StatsBase.jl
StatsBase.jl copied to clipboard
Throw an error for non-integer `FrequencyWeights`
Currently, it is possible to construct a set of FrequencyWeights with non-integer weights:
julia> FrequencyWeights([.5, .1])
2-element FrequencyWeights{Float64, Float64, Vector{Float64}}:
0.5
0.1
However, the definition of frequency weights only allows for integer-valued weights, and currently-implemented methods either assume that frequency weights are integer-valued and sum up to the sample size, or else check themselves that the weights are integer-valued. This creates a lot of duplicate checks and also increases the risk of an error if someone writes a method forgetting to check whether or not frequency weights are all integer-valued. I propose we move the error upstream so that attempting to construct FrequencyWeights with non-integer values throws an error, rather than throwing an error whenever a function is called on invalid weights.

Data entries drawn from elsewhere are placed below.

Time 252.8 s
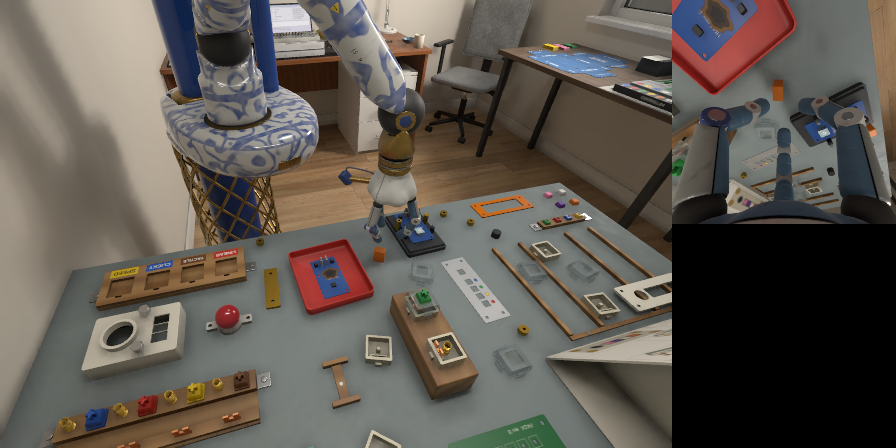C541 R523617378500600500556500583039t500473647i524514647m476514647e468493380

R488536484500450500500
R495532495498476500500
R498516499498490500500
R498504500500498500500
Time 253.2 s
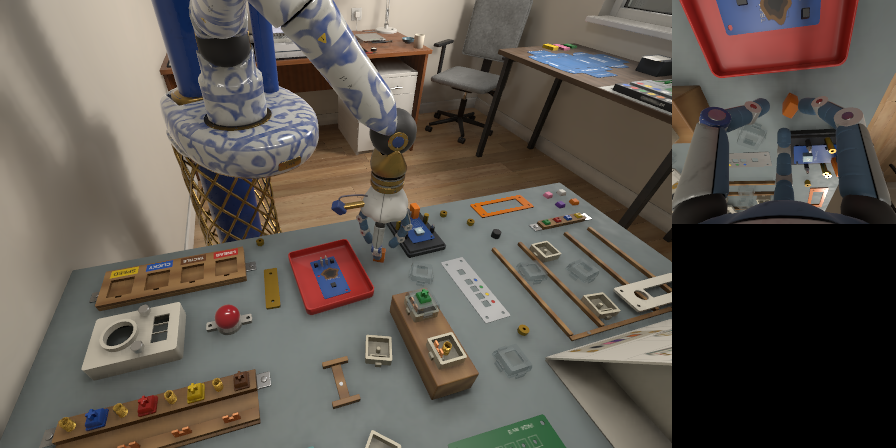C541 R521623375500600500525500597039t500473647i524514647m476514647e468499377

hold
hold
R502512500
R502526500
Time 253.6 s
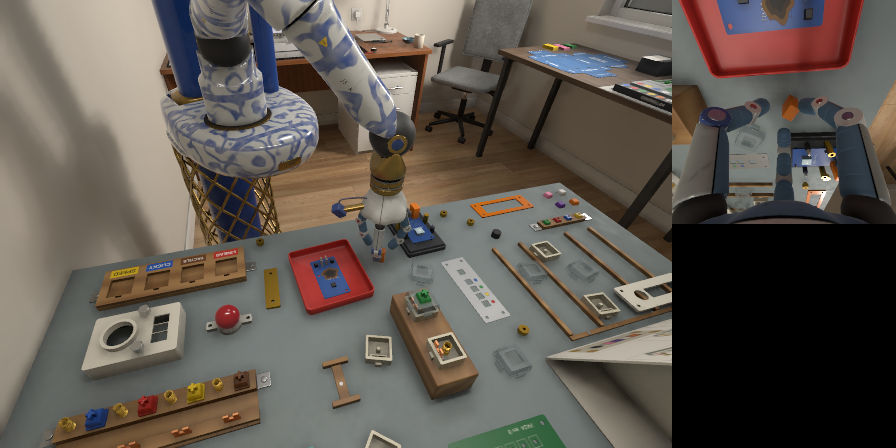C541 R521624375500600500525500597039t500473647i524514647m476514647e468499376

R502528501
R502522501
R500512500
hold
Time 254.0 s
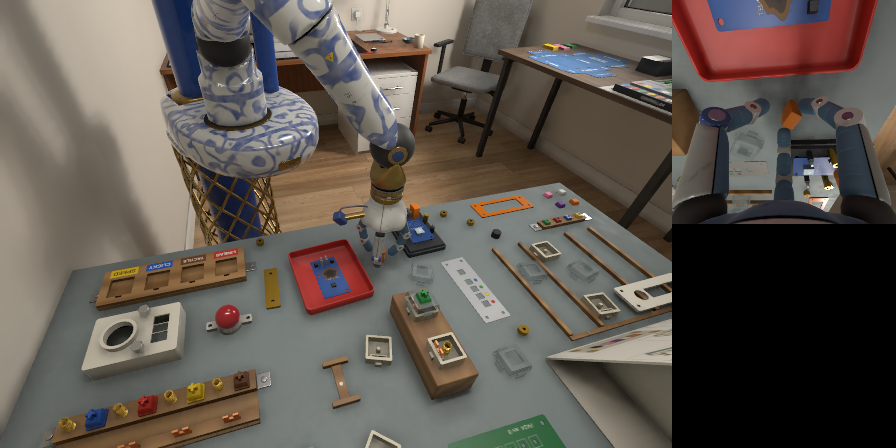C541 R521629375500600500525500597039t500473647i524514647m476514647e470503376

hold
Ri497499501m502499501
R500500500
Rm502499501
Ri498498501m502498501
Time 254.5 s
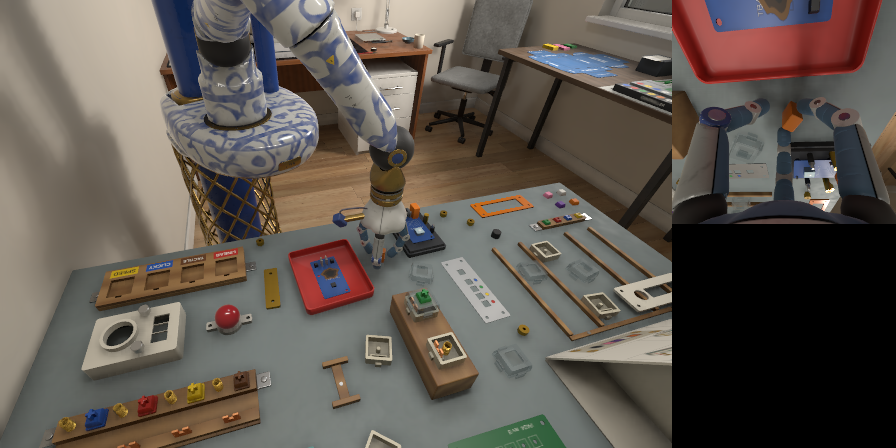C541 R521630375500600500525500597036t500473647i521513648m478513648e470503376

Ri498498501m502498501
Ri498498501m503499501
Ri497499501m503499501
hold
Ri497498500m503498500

AFAIK all definitions for frequency weights generalize perfectly to non-integer weights. The only place where we check that weights are integers is in quantile, right? See https://github.com/JuliaStats/StatsBase.jl/pull/436.

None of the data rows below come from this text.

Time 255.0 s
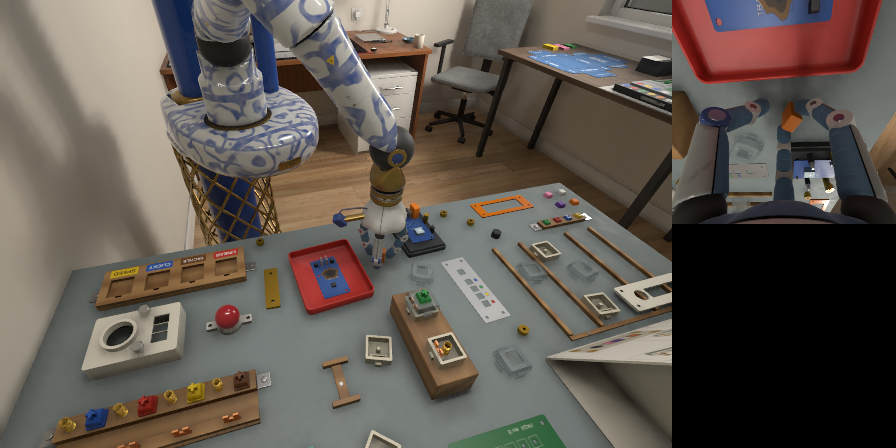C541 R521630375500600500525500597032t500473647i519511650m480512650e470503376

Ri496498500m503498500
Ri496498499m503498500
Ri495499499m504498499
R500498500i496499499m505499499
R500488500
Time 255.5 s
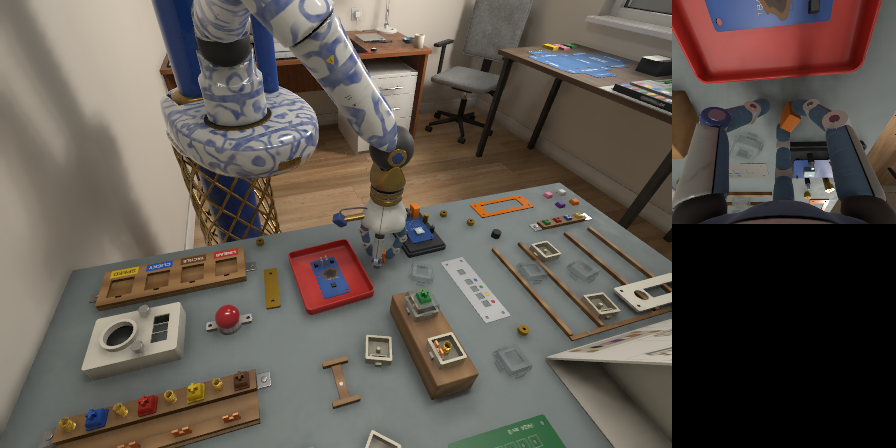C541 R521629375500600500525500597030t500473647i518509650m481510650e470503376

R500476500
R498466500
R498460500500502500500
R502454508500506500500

I guess we could add a check, but throwing an error would be breaking so it has to wait the next breaking release. We could add a check argument though, keeping it to false for now.
AFAIK all definitions for frequency weights generalize perfectly to non-integer weights. The only place where we check that weights are integers is in
quantile, right? See #436.
I think that's the only place where we check that, but we implicitly assume the frequency weights are counts (rather than proportions): all code for FrequencyWeights assumes that sum(weights) is equal to the sample size at the moment.
(To be clear, my proposal is to check that all the weights are integers, not that all of them are Int. This allows for things like representing large integers as floats.)